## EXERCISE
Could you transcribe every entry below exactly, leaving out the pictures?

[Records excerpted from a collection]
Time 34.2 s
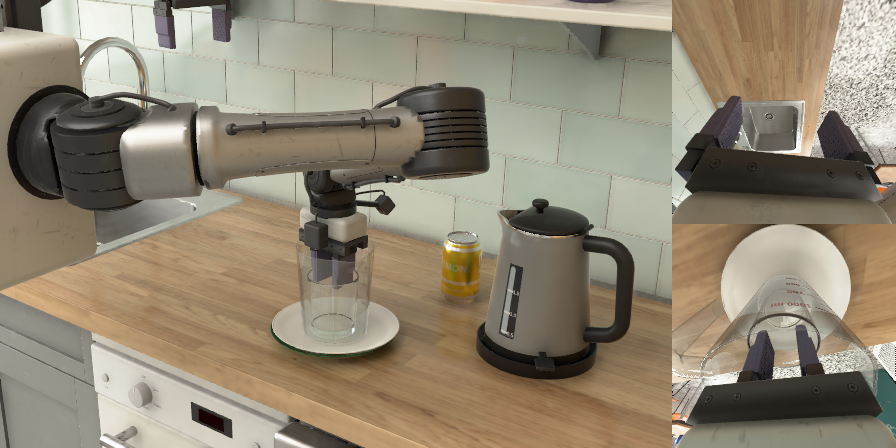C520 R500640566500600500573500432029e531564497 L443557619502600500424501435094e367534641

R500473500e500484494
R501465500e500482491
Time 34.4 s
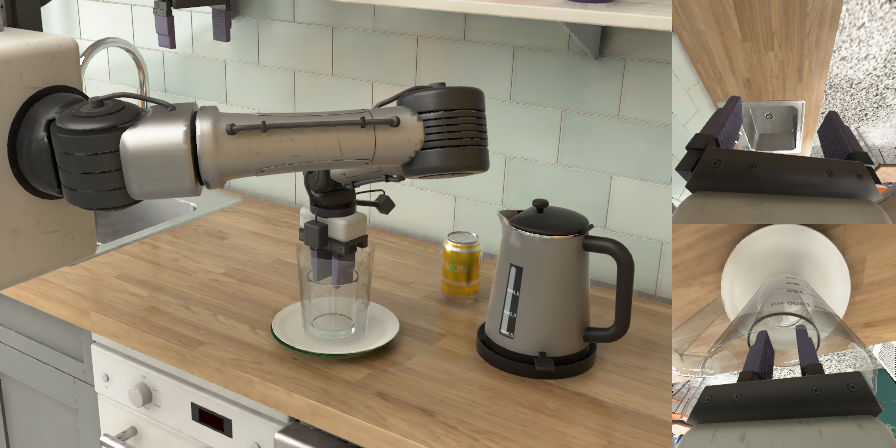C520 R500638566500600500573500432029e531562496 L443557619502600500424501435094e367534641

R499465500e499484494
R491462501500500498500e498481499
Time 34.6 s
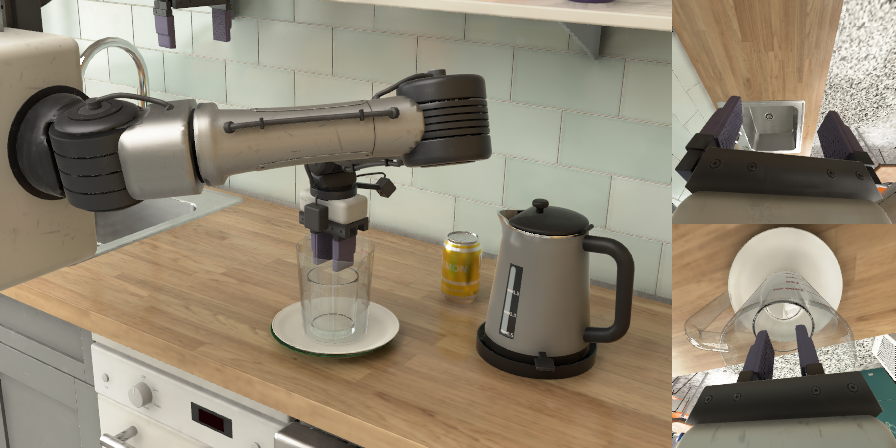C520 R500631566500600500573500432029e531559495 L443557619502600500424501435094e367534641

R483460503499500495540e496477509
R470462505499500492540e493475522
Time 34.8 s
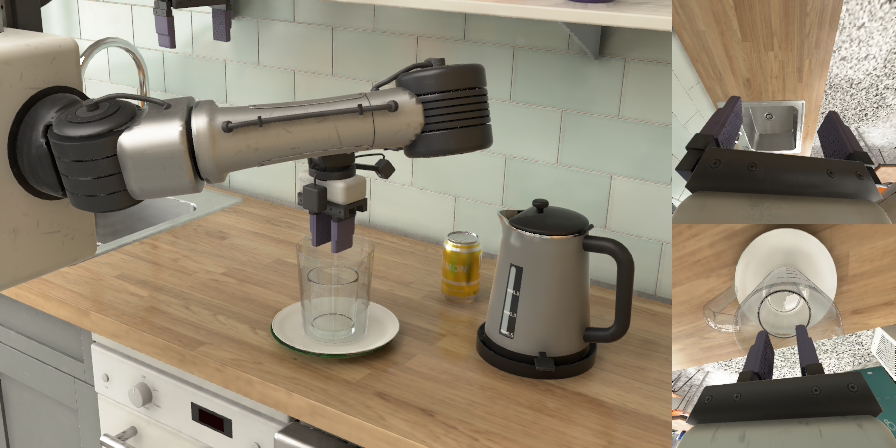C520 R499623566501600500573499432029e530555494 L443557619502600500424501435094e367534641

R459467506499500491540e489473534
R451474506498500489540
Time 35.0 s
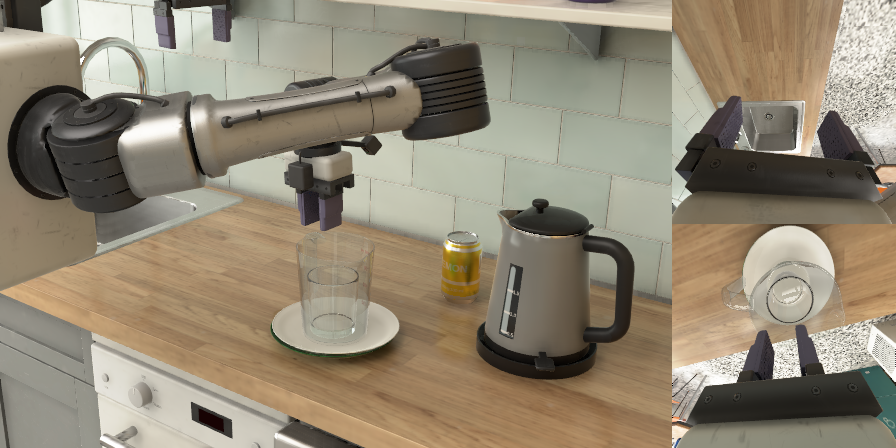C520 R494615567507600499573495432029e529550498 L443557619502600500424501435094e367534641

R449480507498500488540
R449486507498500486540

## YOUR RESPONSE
Time 34.2 s
C520 R500640566500600500573500432029e531564497 L443557619502600500424501435094e367534641

R500473500e500484494
R501465500e500482491
Time 34.4 s
C520 R500638566500600500573500432029e531562496 L443557619502600500424501435094e367534641

R499465500e499484494
R491462501500500498500e498481499
Time 34.6 s
C520 R500631566500600500573500432029e531559495 L443557619502600500424501435094e367534641

R483460503499500495540e496477509
R470462505499500492540e493475522
Time 34.8 s
C520 R499623566501600500573499432029e530555494 L443557619502600500424501435094e367534641

R459467506499500491540e489473534
R451474506498500489540
Time 35.0 s
C520 R494615567507600499573495432029e529550498 L443557619502600500424501435094e367534641

R449480507498500488540
R449486507498500486540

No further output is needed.